Mucho después descubriría que los
adolescentes, a quienes daba clase, carecían de conciencia retórica de los
textos literarios. En aquellas visitas campestres descubrió que los campesinos
no poseen una conciencia estética de la naturaleza como mostraba la cara de disgusto de su padre mirando el trigal: no había curado lo suficiente o lo
había hecho tarde, lo que amenazaba con una merma en el rendimiento. Y es que,
como afirma Marc Badal en el libro citado, “la mirada del campesino era capaz
de captar un cúmulo de significaciones imperceptibles para los demás. Incluso
también para los campesinos de otro pueblo. Pero era incapaz de ver aquello que
llama más nuestra atención cuando vamos al campo. Lo primero que salta a la
vista cuando alguien de fuera contempla un lugar. Especialmente si es de
ciudad.
Los campesinos no veían el paisaje.”
Pasaba lo mismo allá en las estribaciones de
la sierra de La Lamparona, en la Raya. En otoño, los castaños y los nogales
teñían de numerosas gamas de ocre sus copas sobre el fondo verde oscuro de los
pinares, pero todo lo que un campesino podía contestar frente a un comentario
encendido ante aquel espectáculo natural era: “Es lo que tiene octubre”.

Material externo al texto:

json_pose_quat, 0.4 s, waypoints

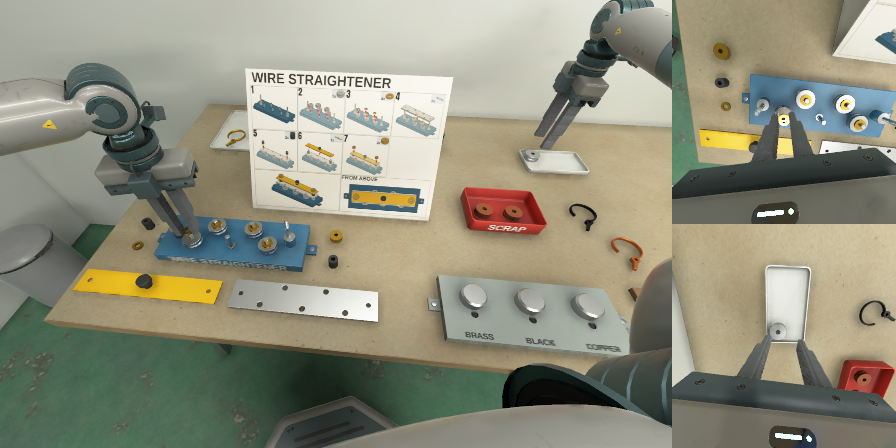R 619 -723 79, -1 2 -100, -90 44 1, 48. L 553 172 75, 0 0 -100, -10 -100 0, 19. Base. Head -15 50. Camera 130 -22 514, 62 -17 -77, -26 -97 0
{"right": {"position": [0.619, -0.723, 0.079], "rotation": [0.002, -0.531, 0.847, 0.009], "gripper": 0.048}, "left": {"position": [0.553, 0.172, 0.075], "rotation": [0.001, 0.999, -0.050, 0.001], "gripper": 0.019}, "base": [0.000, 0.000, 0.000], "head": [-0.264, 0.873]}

Formaban parte de esa misma naturaleza y les faltaba un mínimo de
distanciamiento para contemplarla como paisaje. Su mentalidad, ya urbana, había
disociado la utilidad de la belleza, pero en ellos aún permanecían unidas, y si
miraban fijamente la copa de un aliso junto a un regato era para decir cosas
como “de esa rama salía un cabo para un zacho”.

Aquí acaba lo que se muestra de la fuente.